People 5000 years ago were not stupid, and you're not particularly smart because you live in 2023.

People from any age, including this one, will stoop to witchcraft/supernatural/ungodliness as an explanation if they are presented the technology such that:

  • It undermines their perspective of society
  • It undermines their livlihood
  • The people presenting the technology are offensive, dismissive, or potential rivals
  • Above, amplified... the people presenting it are hostile and attacking

Etc. The full list is probably a PhD thesis with 30 or 40 categories.
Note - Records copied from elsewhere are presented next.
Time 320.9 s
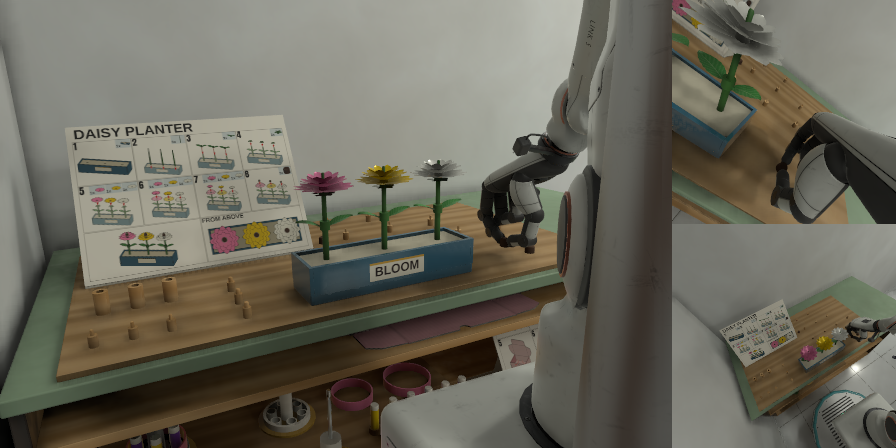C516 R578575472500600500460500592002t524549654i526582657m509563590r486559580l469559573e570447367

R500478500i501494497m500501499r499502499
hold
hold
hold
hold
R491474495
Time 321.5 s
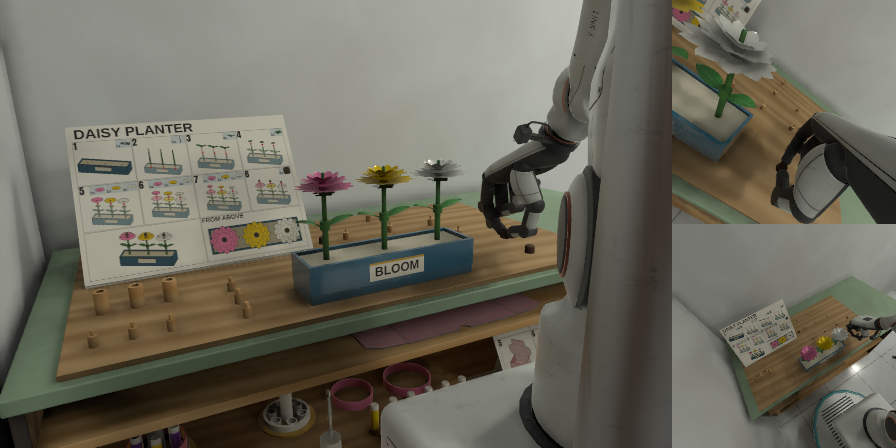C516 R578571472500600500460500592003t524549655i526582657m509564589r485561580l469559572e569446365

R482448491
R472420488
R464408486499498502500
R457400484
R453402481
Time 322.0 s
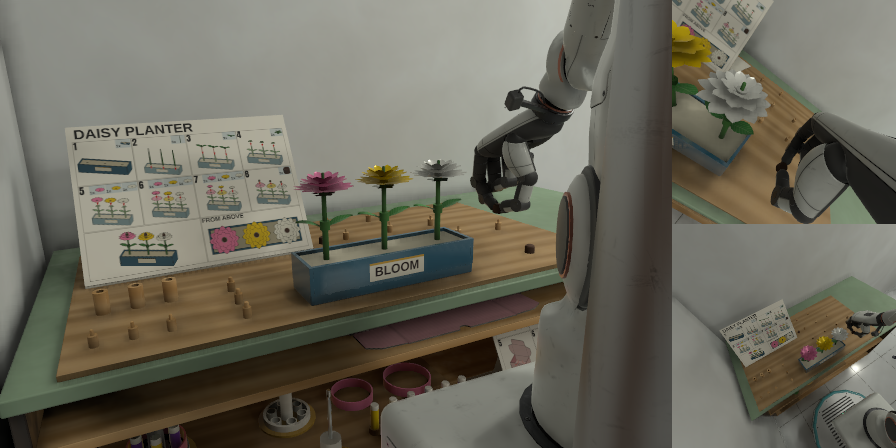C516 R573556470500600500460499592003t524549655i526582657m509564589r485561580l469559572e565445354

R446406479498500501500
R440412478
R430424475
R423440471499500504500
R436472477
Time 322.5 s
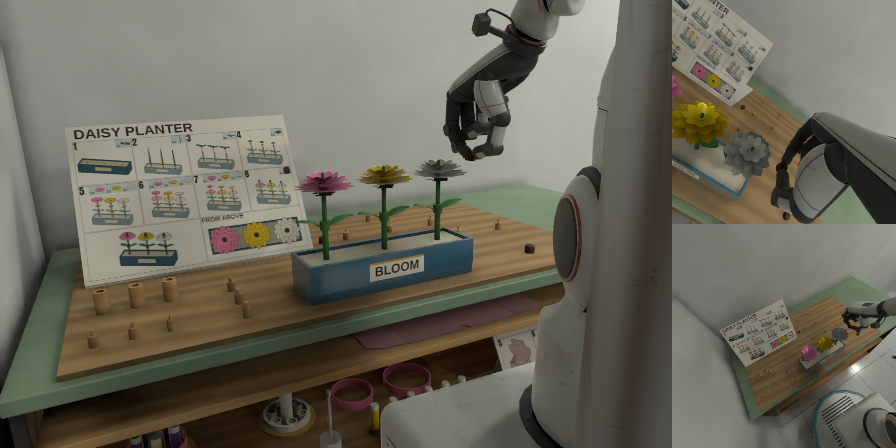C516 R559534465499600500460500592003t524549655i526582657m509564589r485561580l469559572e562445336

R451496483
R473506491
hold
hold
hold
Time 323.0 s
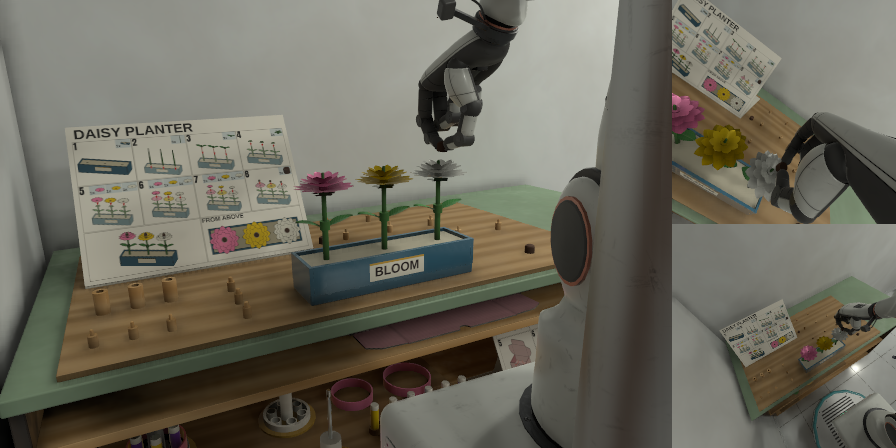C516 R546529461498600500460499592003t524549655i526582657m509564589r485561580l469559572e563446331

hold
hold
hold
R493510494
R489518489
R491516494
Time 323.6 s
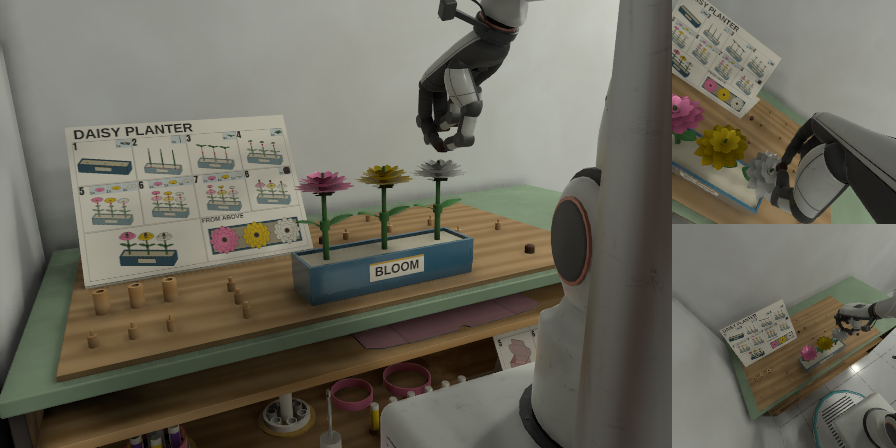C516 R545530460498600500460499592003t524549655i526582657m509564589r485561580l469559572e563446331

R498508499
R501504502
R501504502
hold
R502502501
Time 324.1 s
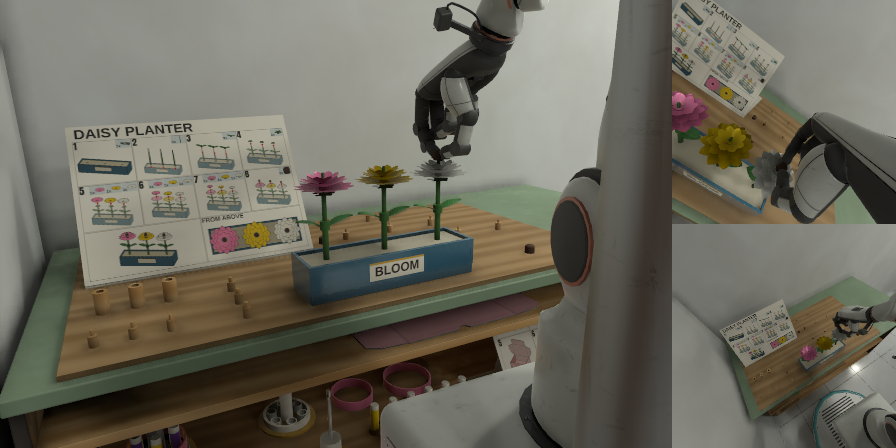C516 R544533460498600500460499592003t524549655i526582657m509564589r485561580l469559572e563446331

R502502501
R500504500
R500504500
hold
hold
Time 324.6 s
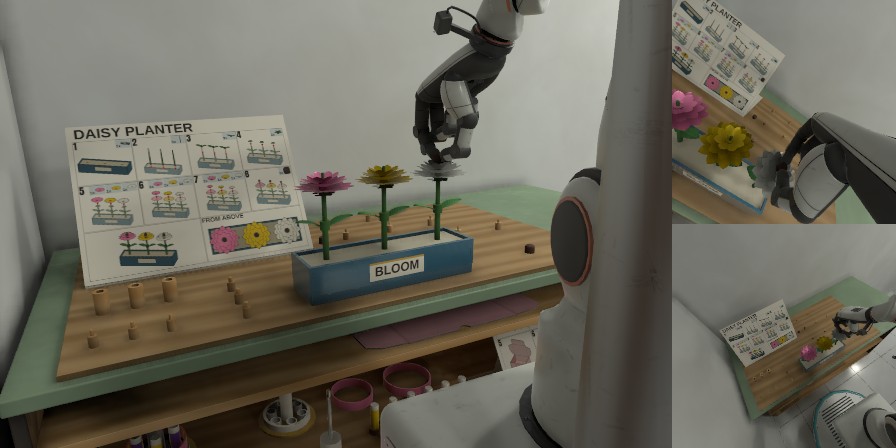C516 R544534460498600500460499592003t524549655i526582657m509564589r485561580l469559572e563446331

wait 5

It may also be the case that their level of reasoning would surprise people today if we were to witness it. The basic tools (levers, wheels, pulleys, ramps) have been known for thousands of years... constructing a skyscraper wouldn't shock them (though the materials might, or might not).

The one exception (perhaps outside the constraints of your question) I might make is a tool that hasn't been known for thousands of years. The logic gate. Not very impressive on its own, of course. Silly, and even sort of pointless in single quantities. But ganged together in the hundreds or thousands, and strange things begin to happen. And, being (sometimes) so tiny that you can't even see them, would even the great mathematicians of antiquity have guessed? If those are mysterious, then the recent innovations in NNs and the like are that a thousandfold.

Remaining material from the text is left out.